🤖 AI Summary
Existing few-step video restoration diffusion models struggle to reconstruct fine textures when optimizing for efficiency and suffer from a mismatch between training and inference. To address these issues, this work proposes an efficient few-step video restoration method that employs an auxiliary predictor to skip initial denoising steps with low signal-to-noise ratio (SNR) and introduces an SNR-aware trajectory fusion strategy to harmonize the joint training of the predictor and the denoiser. Additionally, a denoiser-driven consistency loss is incorporated to dynamically enhance the predictor’s accuracy. The proposed approach consistently outperforms state-of-the-art methods across synthetic, real-world, and AIGC-generated video datasets under inference budgets of five steps or fewer.
📝 Abstract
While diffusion models excel in video restoration, their reliance on extensive iterative steps limits efficiency.
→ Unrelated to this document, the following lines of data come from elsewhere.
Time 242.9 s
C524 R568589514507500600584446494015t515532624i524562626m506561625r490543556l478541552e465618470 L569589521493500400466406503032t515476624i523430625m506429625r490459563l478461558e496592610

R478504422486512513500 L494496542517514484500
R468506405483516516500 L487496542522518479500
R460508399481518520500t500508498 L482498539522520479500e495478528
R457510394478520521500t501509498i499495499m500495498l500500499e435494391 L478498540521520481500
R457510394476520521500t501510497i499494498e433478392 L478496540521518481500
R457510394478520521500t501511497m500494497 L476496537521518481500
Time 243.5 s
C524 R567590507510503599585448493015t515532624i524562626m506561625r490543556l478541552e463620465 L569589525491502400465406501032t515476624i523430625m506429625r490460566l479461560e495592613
Conversely, aggressive single-step distillation often compromises fine texture recovery. To achieve an optimal balance, we present SATB-VR, a few-step paradigm that jump-starts the denoising process via an auxiliary predictor, explicitly bypassing early low signal-to-noise ratio (SNR) steps. However, naive joint training of the predictor and the denoiser inherently introduces a severe train-inference discrepancy. To resolve this, we propose the SNR-Aware Trajectory Blending (SATB) strategy. During the forward process, SATB constructs the noisy input by dynamically blending the predictor's output with the ground-truth trajectory based on the SNRs. This forces the denoiser to robustly compensate for initial prediction errors while smoothly converging to the clean data manifold. Furthermore, we introduce a Denoiser-Driven Consistency (DDC) loss, leveraging the concurrently updated denoiser as a dynamic evaluator to explicitly align internal features and boost predictor accuracy. Extensive experiments demonstrate that, under flexible few-step inference regimes (\eg, $\le 5$ steps), SATB-VR performs favorably against existing approaches on synthetic, real-world, and AIGC benchmarks.